The full study, titled Dispelling Minimum Wage Mythology: The Minimum Wage and the Impact on Jobs in Canada, 1983–2012, is available here. It received some decent media coverage, including stories in the Toronto Star, Canadian Labour Reporter, the Huffington Post, and the U.S. liberal news aggregator ThinkProgress. (The latter link includes several other useful links to other progressive research on minimum wage effects.)

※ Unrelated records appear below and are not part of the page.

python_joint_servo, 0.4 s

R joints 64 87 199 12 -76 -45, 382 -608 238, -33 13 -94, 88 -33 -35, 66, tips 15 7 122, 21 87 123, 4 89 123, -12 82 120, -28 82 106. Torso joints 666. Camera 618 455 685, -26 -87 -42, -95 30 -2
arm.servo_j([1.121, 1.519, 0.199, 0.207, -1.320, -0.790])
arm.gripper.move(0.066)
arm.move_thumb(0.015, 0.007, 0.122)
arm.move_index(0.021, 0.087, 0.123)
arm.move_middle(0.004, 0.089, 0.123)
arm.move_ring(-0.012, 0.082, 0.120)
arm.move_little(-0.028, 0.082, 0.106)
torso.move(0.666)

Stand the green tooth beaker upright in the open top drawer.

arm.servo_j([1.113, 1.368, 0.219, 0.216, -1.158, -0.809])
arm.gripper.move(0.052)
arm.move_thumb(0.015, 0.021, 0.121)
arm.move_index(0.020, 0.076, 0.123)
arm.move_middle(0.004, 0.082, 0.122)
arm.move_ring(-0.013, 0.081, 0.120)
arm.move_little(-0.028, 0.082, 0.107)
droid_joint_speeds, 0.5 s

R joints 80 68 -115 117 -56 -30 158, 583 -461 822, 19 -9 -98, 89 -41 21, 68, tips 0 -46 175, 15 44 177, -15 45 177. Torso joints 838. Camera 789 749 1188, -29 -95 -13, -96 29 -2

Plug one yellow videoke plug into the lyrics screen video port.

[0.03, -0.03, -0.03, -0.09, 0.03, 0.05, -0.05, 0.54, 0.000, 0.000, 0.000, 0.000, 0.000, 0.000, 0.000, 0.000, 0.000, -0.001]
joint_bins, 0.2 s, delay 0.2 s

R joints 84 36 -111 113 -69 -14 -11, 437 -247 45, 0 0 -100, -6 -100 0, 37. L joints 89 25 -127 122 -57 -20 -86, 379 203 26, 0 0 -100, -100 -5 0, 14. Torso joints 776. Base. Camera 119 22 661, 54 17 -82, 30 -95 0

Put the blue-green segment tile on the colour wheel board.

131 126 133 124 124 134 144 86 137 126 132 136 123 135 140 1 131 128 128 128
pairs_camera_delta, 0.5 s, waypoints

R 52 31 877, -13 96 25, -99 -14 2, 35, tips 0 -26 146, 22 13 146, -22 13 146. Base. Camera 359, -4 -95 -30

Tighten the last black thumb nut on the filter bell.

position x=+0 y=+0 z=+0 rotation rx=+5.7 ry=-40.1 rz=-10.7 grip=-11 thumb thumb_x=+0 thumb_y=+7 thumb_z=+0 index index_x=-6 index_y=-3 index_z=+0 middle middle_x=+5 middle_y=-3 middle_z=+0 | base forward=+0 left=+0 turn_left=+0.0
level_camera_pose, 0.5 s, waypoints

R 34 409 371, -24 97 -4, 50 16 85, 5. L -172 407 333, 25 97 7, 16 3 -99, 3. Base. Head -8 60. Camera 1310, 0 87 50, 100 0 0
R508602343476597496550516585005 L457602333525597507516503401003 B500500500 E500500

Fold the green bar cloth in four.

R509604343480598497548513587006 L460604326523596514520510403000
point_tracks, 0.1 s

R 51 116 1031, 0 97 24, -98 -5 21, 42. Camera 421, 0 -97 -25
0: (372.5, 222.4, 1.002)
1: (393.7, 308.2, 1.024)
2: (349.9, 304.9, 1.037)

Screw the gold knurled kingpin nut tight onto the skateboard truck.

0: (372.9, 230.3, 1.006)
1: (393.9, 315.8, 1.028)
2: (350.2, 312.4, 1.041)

The major points of the paper are as follows:

  • In reviewing the extensive literature on the minimum wage, there is a persistent indeterminacy on both theoretical and empirical grounds regarding the likely employment effects of changes in the statutory minimum. Theoretically there are plausible arguments going either way: higher minimums might cause disemployment (via capital substitution effects, impacts on the scale of production by minimum wage employers, and other channels). But there are plausible theoretical arguments that the effect might be negligible (since the demand for labour is derived from the demand for the ultimate product which labour produces) or even positive (if we consider demand-side feedbacks on purchasing power from higher wages, or positive impacts from higher minimum wages on productivity and employee retention).
  • This ambiguity is also reflected in empirical studies. Many find small negative disemployment effects, many find no significant effects, and some find positive effects. (There are specific references to this extensive literature in our CCPA study.)
  • So to consider how this indeterminacy shows up in the real data, we cast a broad, simple, empirical net. We looked at aggregate employment and unemployment data — for each of the 10 provinces, over a three-decade period. We considered a range of different employment and unemployment indicators (seven in total for EACH province). These indicators included overall employment, the employment rate, and the unemployment rate; the youth employment and unemployment rates; and employment in two key low-wage sectors (retail and hospitality). And we asked: given the debates in both economic theory and empirical research about the employment effects of higher minimum wages, are there any disemployment effects from minimum wage changes strong enough to be visible in aggregate labour market data? (And hence important enough that policy-makers should be concerned about them?)
  • The answer was a resounding “NO.” We conducted a total of 70 regressions (seven in each province) on data series covering the period 1983 through 2012. In each case we included an appropriate measure of macroeconomic conditions to capture the dominant impact of spending power and product market conditions on hiring decisions. (These demand-side variables were strongly significant in most of the regressions, not surprisingly — since, after all, employers don’t hire workers for their own sake, they hire workers to produce stuff to sell to consumers, so the level of consumer demand is the key variable.)
  • In 90 per cent of the regressions (63 of 70), the minimum wage term was not statistically significant in either direction. This indicates that once we have controlled for spending power and demand conditions in product markets (which is why workers get hired in the first place), then the minimum wage is not a significant determinant of employment decisions. Whatever disemployment pressures may result (from capital-labour substitution, or reductions in the scale of business activity by some minimum-wage employers), are offset by other factors affecting employment levels.
  • This finding of general statistical irrelevance was also sustained even when we zeroed in on youth employment and unemployment rates, and on employment in the low-wage retail and hospitality sectors.
  • Moreover, in the seven cases where changes in the minimum wage proved to be a statistically significant determinant of changes in employment or unemployment, the results were almost evenly split in terms of the direction of the impact. Four cases found a negative impact of higher minimum wages on hiring outcomes (leading to either less employment or more unemployment). But three cases found a positive impact (leading to either higher employment or lower unemployment) — including the youth unemployment rate in Ontario (for which the minimum wage was statistically significant, with a negative sign).
  • A detailed description of the methodology of the study, and results for all 70 of the regressions, is provided in the study.
  • The key take-away: the level of the minimum wage is virtually statistically irrelevant as a determinant of employment levels in Canada — even in sectors which use minimum wage labour heavily. Macroeconomic and demand-side measures (affecting how much of their output businesses expect to be able to sell) are by far the most important determinants of employment levels. Nor is it credible to argue that raising minimum wages will, in itself, improve employment outcomes. That’s why our progressive jobs vision must also include expansionary demand-side measures (including an end to austerity, ambitious public investment, measures to stimulate business investment and exports, and more) to expand the quantity of jobs, in addition to measures (including higher minimum wages) which boost the quality of jobs.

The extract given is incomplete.